If you can point me in the right direction so I can post attachments I will do that.

haddock

Hi,

I'll take a better look tomorrow, but one point is clear, namely that stratified sampling cannot be right for the validation, as you could end up training on the future if you think about it... try sliding window validation instead.

Gottarush, cheers.

c1borg

Ok many thanks if you need the data file let me know but I might have to email you with It cant find the attachment option?

haddock

G'Day c1borg!

No need to send in the data. The core of your problem is that the results of validating your model are so different from the results you get when you apply it to unseen data. Applying the model is fine, so you need to concentrate on the validation end. Validation splits the data into training and test sets, making the model from the former and applying it to the latter. So the key notion is to make sure that this splitting is done sensibly.
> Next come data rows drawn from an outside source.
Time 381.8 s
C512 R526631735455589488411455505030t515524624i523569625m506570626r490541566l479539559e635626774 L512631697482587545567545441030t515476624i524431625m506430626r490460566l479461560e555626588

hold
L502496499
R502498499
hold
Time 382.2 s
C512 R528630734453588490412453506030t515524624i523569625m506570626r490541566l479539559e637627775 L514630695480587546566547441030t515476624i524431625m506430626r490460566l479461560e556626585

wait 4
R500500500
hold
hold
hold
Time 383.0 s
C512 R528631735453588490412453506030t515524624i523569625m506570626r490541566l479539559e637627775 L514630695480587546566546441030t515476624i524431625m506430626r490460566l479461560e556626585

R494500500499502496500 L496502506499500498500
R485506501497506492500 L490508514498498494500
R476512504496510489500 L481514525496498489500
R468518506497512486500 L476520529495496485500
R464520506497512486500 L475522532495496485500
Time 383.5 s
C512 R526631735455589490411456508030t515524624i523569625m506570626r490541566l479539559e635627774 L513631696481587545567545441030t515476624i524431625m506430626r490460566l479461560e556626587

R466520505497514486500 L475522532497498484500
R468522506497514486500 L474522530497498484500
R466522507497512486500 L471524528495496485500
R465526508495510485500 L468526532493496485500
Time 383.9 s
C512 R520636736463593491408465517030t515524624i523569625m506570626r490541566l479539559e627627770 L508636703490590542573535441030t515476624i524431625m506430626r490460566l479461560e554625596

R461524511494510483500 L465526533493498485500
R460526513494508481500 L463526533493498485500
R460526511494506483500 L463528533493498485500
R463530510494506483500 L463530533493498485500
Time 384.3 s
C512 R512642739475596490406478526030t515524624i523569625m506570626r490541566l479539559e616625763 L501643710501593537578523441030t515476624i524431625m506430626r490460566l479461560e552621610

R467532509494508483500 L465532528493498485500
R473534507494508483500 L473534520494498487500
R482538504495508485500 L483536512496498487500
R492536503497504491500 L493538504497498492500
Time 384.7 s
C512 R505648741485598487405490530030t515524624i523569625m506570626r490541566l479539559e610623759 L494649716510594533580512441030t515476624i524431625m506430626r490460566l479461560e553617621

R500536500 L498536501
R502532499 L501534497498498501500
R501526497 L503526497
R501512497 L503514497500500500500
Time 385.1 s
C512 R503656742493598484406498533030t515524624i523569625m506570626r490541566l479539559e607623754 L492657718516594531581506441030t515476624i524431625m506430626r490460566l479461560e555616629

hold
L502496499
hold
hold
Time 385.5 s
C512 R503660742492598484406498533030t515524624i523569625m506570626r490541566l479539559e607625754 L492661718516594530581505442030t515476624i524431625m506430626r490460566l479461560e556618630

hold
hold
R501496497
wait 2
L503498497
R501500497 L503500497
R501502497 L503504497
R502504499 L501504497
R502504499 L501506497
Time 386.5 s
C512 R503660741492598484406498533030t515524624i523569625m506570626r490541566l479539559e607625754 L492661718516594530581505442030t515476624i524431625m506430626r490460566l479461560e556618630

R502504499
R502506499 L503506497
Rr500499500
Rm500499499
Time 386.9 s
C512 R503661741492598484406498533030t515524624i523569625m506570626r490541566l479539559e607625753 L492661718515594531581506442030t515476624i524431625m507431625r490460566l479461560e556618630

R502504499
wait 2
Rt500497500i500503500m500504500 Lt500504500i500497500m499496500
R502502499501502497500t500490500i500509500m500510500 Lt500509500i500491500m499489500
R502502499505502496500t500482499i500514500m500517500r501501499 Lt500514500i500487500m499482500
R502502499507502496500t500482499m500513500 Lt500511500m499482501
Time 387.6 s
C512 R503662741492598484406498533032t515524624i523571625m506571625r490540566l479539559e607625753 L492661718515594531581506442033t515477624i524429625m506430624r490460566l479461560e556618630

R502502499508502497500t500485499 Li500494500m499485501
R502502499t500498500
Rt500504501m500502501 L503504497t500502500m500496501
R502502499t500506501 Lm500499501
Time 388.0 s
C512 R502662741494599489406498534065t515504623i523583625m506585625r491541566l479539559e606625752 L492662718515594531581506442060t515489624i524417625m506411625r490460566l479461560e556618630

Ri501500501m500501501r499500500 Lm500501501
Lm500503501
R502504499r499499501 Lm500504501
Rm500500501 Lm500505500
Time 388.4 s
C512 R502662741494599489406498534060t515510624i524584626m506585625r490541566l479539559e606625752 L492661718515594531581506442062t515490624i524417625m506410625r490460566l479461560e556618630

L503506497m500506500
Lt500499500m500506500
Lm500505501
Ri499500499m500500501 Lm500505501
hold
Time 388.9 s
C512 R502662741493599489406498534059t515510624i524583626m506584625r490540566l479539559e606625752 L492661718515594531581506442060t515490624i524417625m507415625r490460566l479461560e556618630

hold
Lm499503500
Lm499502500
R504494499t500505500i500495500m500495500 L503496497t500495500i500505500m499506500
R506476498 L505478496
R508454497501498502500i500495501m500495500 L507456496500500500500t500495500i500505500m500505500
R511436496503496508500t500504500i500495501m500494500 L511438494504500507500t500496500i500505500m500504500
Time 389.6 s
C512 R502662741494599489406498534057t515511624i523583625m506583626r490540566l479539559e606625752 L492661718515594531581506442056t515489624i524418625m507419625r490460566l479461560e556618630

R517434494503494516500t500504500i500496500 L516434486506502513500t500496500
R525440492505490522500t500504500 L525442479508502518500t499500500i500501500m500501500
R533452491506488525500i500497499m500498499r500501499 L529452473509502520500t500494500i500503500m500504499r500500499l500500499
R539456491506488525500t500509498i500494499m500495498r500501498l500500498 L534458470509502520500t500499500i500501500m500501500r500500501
For your problem you need to be certain that the training is done on examples that occur before the examples to be tested. If you check out http://en.wikipedia.org/wiki/Stratified_sampling you will see that stratified sampling does not do this. However, sliding a window down your examples ensures that this cannot happen, so that would be a possibility.

Happy mining, and good luck!

c1borg

Ok many thanks will take your advice.